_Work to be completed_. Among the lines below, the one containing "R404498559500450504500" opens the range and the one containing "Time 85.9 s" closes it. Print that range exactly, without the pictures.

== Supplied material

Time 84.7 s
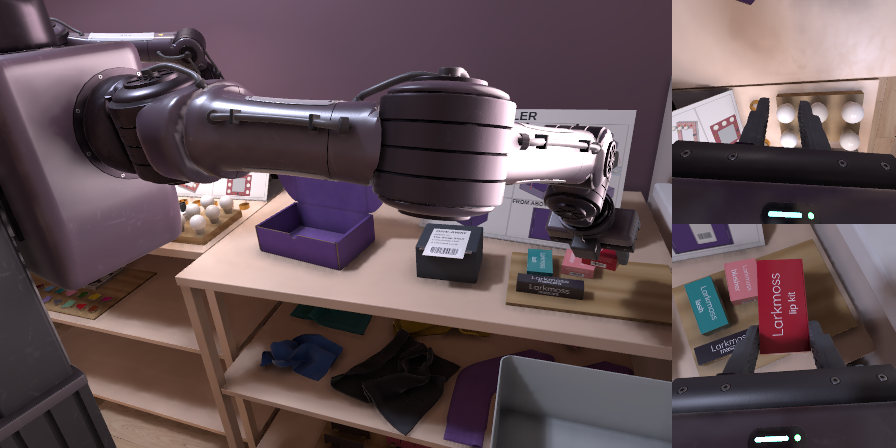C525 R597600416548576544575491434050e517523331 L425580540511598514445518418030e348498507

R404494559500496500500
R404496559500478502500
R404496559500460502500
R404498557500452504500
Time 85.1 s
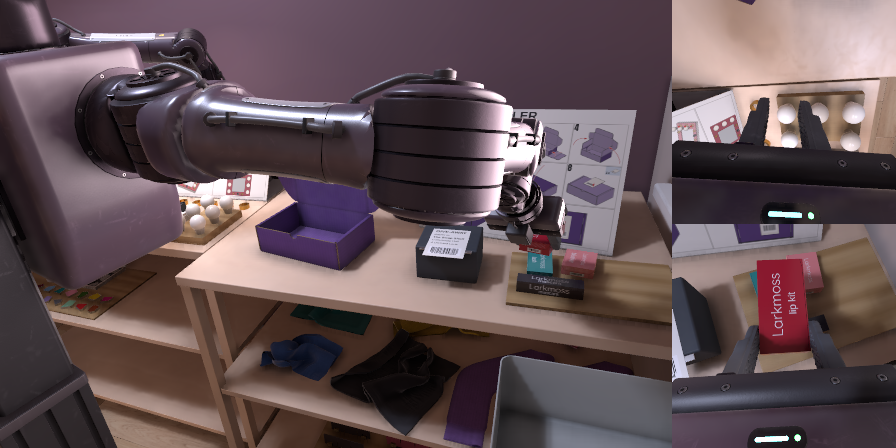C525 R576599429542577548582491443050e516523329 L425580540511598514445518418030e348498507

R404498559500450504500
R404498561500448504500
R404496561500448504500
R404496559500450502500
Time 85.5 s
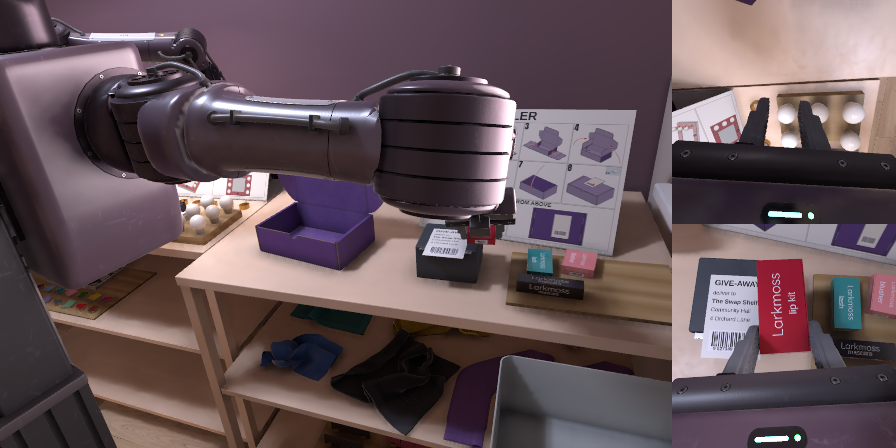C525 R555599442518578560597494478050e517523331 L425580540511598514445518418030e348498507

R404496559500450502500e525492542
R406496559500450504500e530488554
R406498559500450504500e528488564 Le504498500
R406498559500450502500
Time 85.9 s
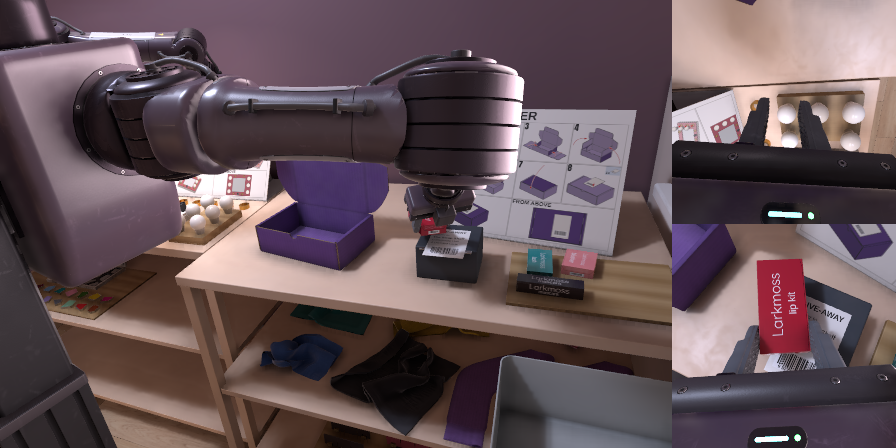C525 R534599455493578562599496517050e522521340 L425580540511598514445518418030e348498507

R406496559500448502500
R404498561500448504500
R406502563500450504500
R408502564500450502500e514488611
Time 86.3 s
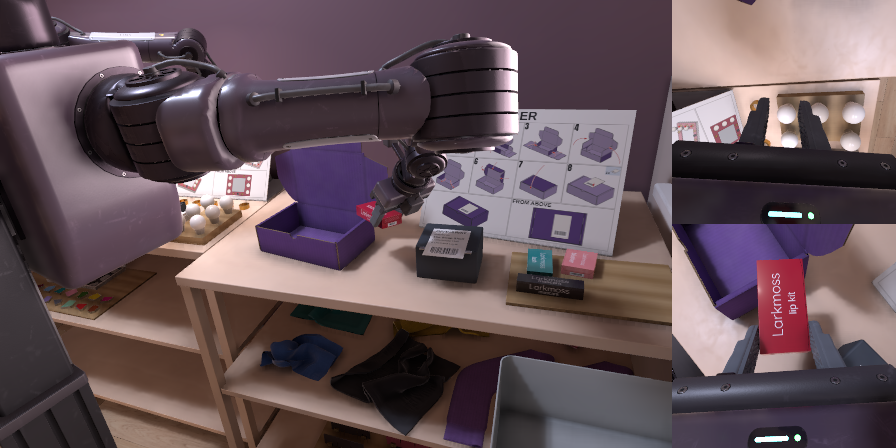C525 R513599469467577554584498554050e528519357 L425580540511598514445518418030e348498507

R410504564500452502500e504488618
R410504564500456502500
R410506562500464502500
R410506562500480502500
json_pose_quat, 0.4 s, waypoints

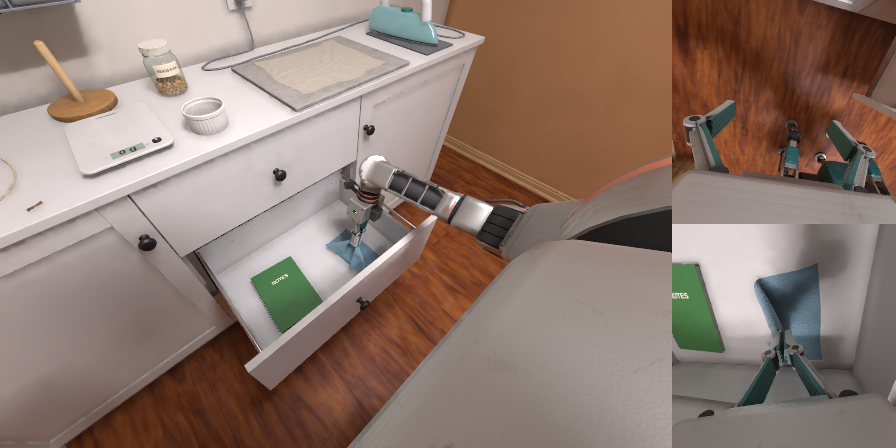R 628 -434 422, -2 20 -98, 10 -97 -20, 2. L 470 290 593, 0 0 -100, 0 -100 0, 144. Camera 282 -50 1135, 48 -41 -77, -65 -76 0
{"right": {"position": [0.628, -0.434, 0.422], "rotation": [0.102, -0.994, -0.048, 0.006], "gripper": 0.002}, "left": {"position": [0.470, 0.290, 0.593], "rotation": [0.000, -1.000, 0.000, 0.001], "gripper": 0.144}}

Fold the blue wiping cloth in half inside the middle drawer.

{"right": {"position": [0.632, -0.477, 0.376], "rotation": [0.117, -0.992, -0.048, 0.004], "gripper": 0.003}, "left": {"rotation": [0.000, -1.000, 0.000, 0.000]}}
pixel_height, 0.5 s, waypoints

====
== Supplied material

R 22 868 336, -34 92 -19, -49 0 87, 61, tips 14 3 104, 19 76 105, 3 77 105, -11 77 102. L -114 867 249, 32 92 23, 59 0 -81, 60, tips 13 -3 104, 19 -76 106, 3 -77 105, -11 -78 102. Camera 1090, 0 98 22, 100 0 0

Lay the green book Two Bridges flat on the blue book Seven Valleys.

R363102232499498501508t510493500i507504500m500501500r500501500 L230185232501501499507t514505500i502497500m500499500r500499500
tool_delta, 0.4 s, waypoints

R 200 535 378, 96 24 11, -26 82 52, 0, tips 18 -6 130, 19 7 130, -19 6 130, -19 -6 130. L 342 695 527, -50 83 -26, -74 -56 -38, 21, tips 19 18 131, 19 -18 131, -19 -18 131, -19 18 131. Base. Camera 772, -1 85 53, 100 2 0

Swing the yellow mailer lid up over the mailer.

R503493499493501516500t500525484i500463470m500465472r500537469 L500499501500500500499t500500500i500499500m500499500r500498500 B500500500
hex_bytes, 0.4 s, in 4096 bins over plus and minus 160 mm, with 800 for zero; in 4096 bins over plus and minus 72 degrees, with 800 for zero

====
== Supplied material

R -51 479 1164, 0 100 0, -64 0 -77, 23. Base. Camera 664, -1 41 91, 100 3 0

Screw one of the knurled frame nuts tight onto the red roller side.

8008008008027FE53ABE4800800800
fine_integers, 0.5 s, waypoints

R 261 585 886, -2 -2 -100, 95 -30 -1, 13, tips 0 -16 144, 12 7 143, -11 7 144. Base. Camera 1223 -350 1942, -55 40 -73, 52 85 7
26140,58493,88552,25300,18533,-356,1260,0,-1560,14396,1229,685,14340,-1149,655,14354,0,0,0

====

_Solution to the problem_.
R404498559500450504500
R404498561500448504500
R404496561500448504500
R404496559500450502500
Time 85.5 s
C525 R555599442518578560597494478050e517523331 L425580540511598514445518418030e348498507

R404496559500450502500e525492542
R406496559500450504500e530488554
R406498559500450504500e528488564 Le504498500
R406498559500450502500
Time 85.9 s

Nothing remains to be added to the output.